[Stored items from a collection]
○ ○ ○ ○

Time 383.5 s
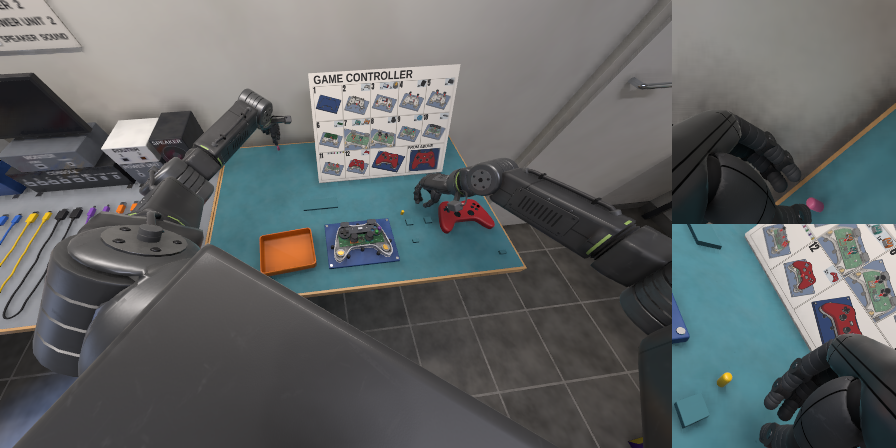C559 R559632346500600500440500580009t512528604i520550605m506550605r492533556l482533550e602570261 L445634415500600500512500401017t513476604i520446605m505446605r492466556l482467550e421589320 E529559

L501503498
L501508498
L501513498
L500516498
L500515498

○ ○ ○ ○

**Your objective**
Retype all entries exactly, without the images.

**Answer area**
Time 383.5 s
C559 R559632346500600500440500580009t512528604i520550605m506550605r492533556l482533550e602570261 L445634415500600500512500401017t513476604i520446605m505446605r492466556l482467550e421589320 E529559

L501503498
L501508498
L501513498
L500516498
L500515498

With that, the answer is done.